По объяснению доктора Германа, умершему были предложены три вопроса, из которых только один относится к предмету настоящего дела, а именно, вопрос о том, каким образом была нанесена рана. Лейхфельд ограничился ответом, что выстрел был сделан не им самим, а Рыбаковской. Если припомнить, что показывал Николаев на предварительном следствии, а также обратить внимание на показания свидетелей Мамошиной и Кричевского, которые точно так же не могут объяснить, был ли, по показанию Лейхфельда, этот выстрел сделан умышленно или неумышленно, то очевидно, что в словах Лейхфельда не заключается ничего, кроме удостоверенного факта, никем не отвергаемого факта, факта совершенно бесспорного, что выстрел был совершен не Лейхфельдом, а Рыбаковской. Таким образом, полагаю для себя вправе считать показания Станевича теряющими всю свою силу.

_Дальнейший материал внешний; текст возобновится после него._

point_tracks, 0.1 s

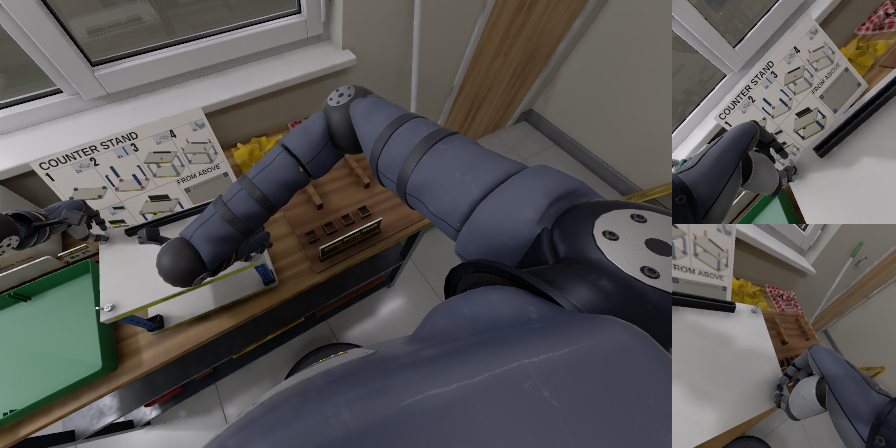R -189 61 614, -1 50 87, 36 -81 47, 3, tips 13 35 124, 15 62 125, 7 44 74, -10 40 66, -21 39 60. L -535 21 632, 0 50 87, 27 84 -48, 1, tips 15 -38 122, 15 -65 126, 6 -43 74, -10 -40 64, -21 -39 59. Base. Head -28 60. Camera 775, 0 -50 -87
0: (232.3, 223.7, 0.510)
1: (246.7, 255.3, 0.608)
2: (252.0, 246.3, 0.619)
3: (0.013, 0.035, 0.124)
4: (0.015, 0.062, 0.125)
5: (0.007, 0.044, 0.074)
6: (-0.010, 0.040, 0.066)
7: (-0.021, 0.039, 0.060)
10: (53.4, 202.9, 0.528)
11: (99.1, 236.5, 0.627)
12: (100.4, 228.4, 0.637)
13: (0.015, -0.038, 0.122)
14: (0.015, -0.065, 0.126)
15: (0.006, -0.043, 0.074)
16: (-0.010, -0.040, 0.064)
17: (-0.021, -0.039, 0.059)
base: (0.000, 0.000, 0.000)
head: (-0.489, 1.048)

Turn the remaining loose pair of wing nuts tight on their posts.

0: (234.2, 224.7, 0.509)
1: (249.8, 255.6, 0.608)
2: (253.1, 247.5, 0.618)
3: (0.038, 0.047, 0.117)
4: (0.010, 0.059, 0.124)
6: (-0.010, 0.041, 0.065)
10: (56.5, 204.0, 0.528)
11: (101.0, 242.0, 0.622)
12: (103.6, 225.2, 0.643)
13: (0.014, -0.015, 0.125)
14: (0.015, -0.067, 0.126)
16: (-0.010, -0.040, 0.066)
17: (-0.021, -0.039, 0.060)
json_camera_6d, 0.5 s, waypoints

Затем нам остаются еще показания Грешнера, Розенберга и Феоктистова. Я поговорю о них позже, теперь же ограничусь указанием одного весьма серьезного противоречия, которое замечается между этими показаниями. По объяснению Феоктистова, Лейхфельд сказал ему, что Рыбаковская выстрелила в него сразу, что она внезапно появилась перед ним и вслед за тем неожиданно последовал выстрел. По объяснениям же Грешнера и Розенберга, рассказ Лейхфельда об этом предмете был совершенно другой! Лейхфельд не говорил, что выстрел был сделан сразу, напротив того, объяснял, что она несколько раз к нему подходила, несколько раз прицеливалась, говорила даже шутя, что выстрелит в него, и только потом последовал выстрел, причем она заряжала пистолет, вкладывая шомпол на его глазах.

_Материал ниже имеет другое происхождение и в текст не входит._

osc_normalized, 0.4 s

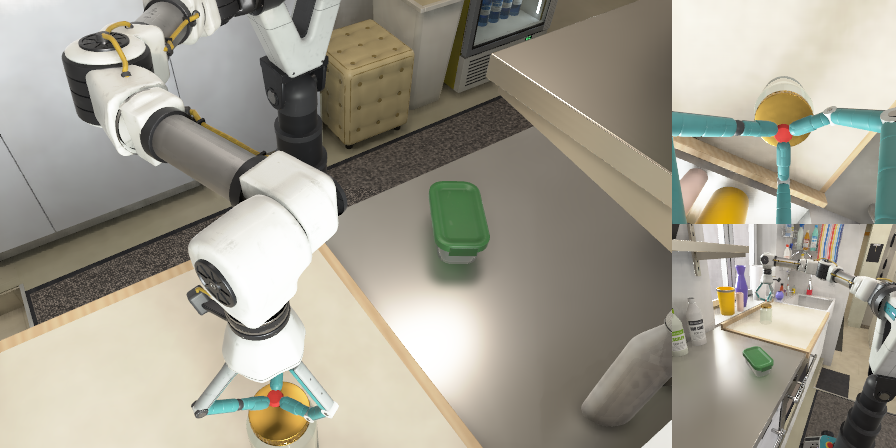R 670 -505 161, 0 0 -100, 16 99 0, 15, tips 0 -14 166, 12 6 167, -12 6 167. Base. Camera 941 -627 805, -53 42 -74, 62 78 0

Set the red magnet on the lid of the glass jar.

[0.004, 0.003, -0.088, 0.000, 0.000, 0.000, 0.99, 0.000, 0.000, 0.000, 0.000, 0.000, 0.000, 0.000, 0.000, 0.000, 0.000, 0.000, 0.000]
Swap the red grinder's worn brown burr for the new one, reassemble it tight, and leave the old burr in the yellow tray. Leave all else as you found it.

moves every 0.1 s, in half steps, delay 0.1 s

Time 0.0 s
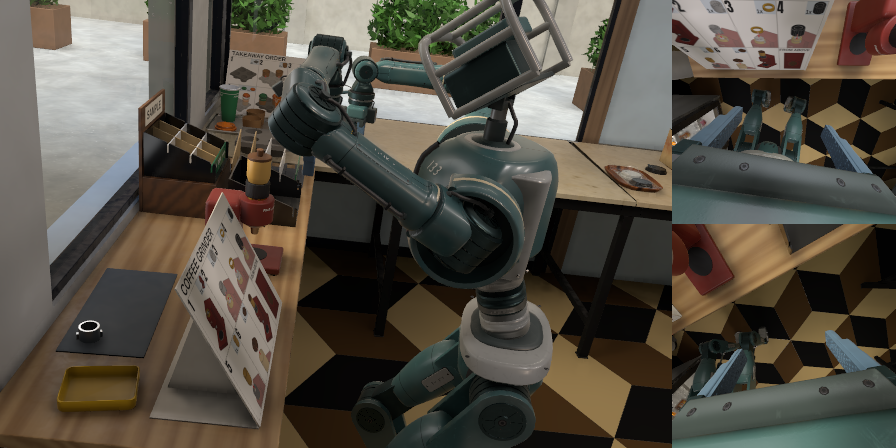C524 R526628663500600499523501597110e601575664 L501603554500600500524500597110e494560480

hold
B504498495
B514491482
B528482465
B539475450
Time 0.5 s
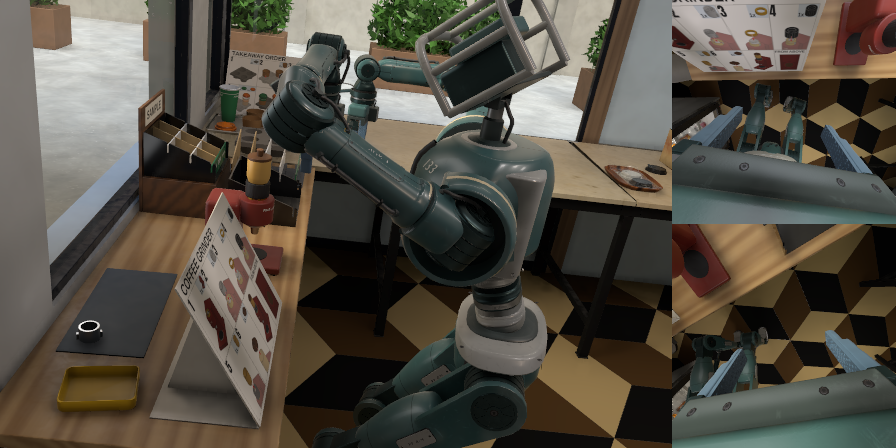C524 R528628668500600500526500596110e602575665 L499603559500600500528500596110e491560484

Перейдем затем к показанию Лейхфельда в том виде, как оно представлено вам товарищем прокурора — в том виде, в каком он извлек его из различных противоречивых показаний свидетелей. Он дает этому показанию полную веру и основывает на нем все свои заключения прежде всего потому, что не видит ни малейшего основания сомневаться в правдивости слов Лейхфельда. Я точно так же далек, господа присяжные, от того, чтобы на человека умирающего, человека, ничем не запятнанного, бросать какое-либо подозрение, но не могу не сказать, что мнение господина товарища прокурора о Лейхфельде, как о человеке безусловно добром, безусловно правдивом, представляется основанным на данных довольно шатких! Я слышал из показаний Розенберга, что Лейхфельд был характера слабого, больше я ничего не слыхал! Мне кажется, он не говорил о доброте Лейхфельда, и следовательно, нет достаточного основания ставить Лейхфельда на тот пьедестал, на который возводит его товарищ прокурора.

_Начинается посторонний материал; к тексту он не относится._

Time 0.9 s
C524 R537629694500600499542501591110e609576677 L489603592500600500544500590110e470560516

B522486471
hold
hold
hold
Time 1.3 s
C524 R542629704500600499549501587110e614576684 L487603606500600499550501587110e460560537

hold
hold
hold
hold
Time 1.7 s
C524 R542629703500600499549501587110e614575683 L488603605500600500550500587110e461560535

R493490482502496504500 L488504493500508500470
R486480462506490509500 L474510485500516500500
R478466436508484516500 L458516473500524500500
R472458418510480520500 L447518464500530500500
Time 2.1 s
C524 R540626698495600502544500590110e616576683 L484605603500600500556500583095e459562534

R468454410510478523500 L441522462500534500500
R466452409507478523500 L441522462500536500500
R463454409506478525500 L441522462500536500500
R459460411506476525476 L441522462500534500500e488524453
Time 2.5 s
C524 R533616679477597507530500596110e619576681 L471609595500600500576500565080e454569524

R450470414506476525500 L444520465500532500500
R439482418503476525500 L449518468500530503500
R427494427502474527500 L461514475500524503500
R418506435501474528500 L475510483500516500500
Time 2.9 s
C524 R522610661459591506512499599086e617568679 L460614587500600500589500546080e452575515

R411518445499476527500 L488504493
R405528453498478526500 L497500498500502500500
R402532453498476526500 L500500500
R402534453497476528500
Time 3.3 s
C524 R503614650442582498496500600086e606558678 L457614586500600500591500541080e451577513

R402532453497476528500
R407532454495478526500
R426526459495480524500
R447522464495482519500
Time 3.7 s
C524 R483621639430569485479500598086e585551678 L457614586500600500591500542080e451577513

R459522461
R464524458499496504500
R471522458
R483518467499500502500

Что касается до показаний Грешнера и Феоктистова, то мне кажется, что мы не только можем, но и должны их совершенно отбросить! Вы помните, что Грешнер объясняет, что Лейхфельд рассказывал ему подробности происшествия накануне или в самый день смерти. Вы знаете между тем из скорбного листа, что как в день смерти, так и накануне и даже за три дня перед смертью покойный Лейхфельд не был в полном уме и здравой памяти; сознание его было неясно, он бредил. Мы имеем по этому предмету показания эксперта Майделя, что лихорадочное состояние, сопровождаемое бредом, неясными представлениями, обнаруживается прежде всего в учащенном пульсе. Так вот, в тот день, когда происходила беседа Грешнера с Лейхфельдом, пульс последнего возвысился до ста тридцати двух ударов в минуту, то есть значительно превосходил ту мерку, которая, по показаниям эксперта, отделяет пульс лихорадочный обыкновенный от пульса лихорадочного полного.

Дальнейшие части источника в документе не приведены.